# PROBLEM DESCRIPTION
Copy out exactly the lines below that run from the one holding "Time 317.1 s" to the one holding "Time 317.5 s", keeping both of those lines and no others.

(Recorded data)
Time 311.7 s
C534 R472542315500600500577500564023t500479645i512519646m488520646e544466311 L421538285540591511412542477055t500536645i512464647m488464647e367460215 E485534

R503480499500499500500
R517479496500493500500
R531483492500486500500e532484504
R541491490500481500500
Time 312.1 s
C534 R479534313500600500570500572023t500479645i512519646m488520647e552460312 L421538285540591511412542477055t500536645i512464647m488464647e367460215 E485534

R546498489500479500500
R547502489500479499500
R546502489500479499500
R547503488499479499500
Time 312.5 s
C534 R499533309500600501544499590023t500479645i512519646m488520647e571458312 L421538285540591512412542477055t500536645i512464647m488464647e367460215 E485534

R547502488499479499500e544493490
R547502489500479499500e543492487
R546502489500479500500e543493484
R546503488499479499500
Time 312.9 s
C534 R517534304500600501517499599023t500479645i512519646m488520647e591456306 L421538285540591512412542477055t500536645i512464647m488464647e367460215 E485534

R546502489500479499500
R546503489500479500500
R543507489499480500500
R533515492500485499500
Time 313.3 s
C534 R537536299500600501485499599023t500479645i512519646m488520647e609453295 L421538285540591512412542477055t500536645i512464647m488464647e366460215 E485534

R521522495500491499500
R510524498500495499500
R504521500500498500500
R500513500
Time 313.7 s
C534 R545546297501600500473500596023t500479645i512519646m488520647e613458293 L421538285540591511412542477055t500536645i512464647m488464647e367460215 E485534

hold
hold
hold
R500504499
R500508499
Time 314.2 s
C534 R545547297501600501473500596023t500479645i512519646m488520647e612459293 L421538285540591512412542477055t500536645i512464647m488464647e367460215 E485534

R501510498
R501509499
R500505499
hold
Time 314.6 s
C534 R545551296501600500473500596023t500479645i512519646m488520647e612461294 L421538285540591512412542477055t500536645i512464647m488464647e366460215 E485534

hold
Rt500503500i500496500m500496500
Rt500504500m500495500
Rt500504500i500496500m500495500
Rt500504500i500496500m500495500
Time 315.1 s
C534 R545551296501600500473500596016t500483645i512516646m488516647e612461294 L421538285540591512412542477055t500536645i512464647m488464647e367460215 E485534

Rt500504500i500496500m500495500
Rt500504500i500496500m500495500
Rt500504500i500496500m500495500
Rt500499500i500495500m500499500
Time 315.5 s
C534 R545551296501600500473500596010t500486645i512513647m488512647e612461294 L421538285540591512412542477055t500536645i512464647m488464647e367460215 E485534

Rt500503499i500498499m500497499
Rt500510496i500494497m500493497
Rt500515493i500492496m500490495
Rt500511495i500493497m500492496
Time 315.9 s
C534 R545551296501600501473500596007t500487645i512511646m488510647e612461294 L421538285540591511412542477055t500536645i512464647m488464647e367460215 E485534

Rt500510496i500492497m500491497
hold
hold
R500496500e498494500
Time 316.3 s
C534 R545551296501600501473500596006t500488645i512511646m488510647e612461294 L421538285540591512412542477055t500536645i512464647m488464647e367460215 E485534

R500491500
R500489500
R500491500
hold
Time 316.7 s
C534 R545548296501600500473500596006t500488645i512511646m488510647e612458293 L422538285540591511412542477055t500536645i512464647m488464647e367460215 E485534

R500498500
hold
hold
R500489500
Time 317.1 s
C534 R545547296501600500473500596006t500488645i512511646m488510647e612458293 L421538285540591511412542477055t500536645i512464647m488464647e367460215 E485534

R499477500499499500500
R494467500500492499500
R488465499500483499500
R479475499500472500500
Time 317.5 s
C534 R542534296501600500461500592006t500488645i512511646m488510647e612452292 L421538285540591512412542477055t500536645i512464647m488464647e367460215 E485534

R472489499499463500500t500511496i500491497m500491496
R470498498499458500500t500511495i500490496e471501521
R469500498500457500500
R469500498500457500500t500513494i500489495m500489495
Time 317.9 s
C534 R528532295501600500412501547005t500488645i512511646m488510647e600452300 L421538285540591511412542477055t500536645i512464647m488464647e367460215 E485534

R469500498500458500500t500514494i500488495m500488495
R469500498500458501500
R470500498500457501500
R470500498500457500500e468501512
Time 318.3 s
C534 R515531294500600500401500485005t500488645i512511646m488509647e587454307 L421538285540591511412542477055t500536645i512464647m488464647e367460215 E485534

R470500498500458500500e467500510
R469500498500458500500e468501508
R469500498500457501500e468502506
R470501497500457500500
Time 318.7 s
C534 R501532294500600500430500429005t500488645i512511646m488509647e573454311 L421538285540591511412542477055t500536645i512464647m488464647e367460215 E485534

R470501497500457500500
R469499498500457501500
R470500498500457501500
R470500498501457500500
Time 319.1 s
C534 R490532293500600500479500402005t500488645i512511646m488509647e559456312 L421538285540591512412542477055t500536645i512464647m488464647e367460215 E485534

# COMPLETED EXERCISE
Time 317.1 s
C534 R545547296501600500473500596006t500488645i512511646m488510647e612458293 L421538285540591511412542477055t500536645i512464647m488464647e367460215 E485534

R499477500499499500500
R494467500500492499500
R488465499500483499500
R479475499500472500500
Time 317.5 s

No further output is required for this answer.